BlondeB83 · 07/10/2017 16:54

Try Tinder!

silverylamp · 07/10/2017 16:55

It isn't going to happen now, but I am wondering why it has never happened.

OP posts:
x2boys · 07/10/2017 16:55

Tbh theres no guarantee of meeting the right person but i think you have to be open to meeting men if you want a relationship a friend of friend didnt meet her husband untill she was 36/37shes good looking is a nice person etc it just didnt happen untill then shes now married with two kids though .

heateallthebuns · 07/10/2017 16:57

I doubt it's anything about you. There's someone for everyone. It could be a combination of not meeting enough people and not being very good at flirting or not really liking much about the people you meet.

Winterbeaches · 07/10/2017 16:57

Have you had any casual flings? What about past relationships? I think sometimes if you've had bad experiences in the past, you can put up a bit of a wall without realising it, and come across as cold/uninterested. Not saying this is you, but I've known it to happen before.

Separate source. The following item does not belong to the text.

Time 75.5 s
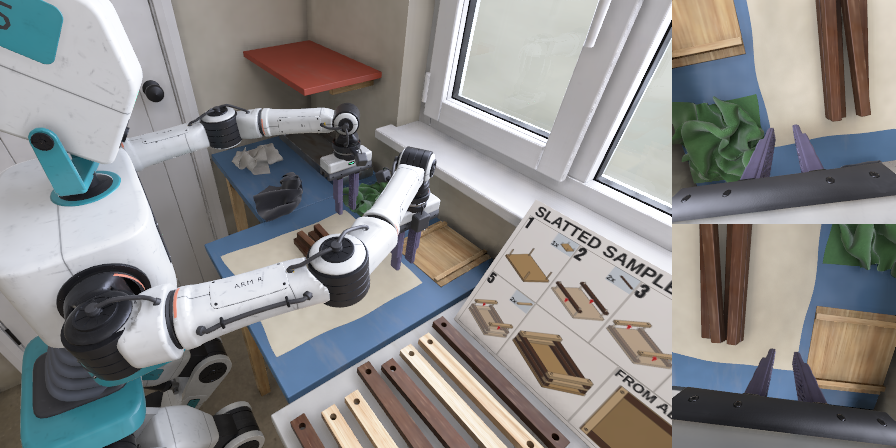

What sort of partner were you looking for/what was your online profile like? Were you "picky", saying you'd only date a vegetarian or something? Not that there's anything wrong with that, but it limits the pool.

ludothedog · 07/10/2017 16:59

For internet dating to work you have to be proactive. You have to contact people. you can't just wait for them to contact you (unless you look like a supermodel). Also you have to date A LOT. I think I read that to meet one person that you would want to see again the average is 10 dates.

If you are low in confidence, are introverted or suffer from anxiety it can be really nerve racking going on lots of dates. You have to change your mind set. Don't take them too seriously and don't think that every date will = true love. You just have to think that it is a night out for a bit of fun. Easy to say, but not easy to do. I found internet dating very hard for reasons stated above. Works for some though!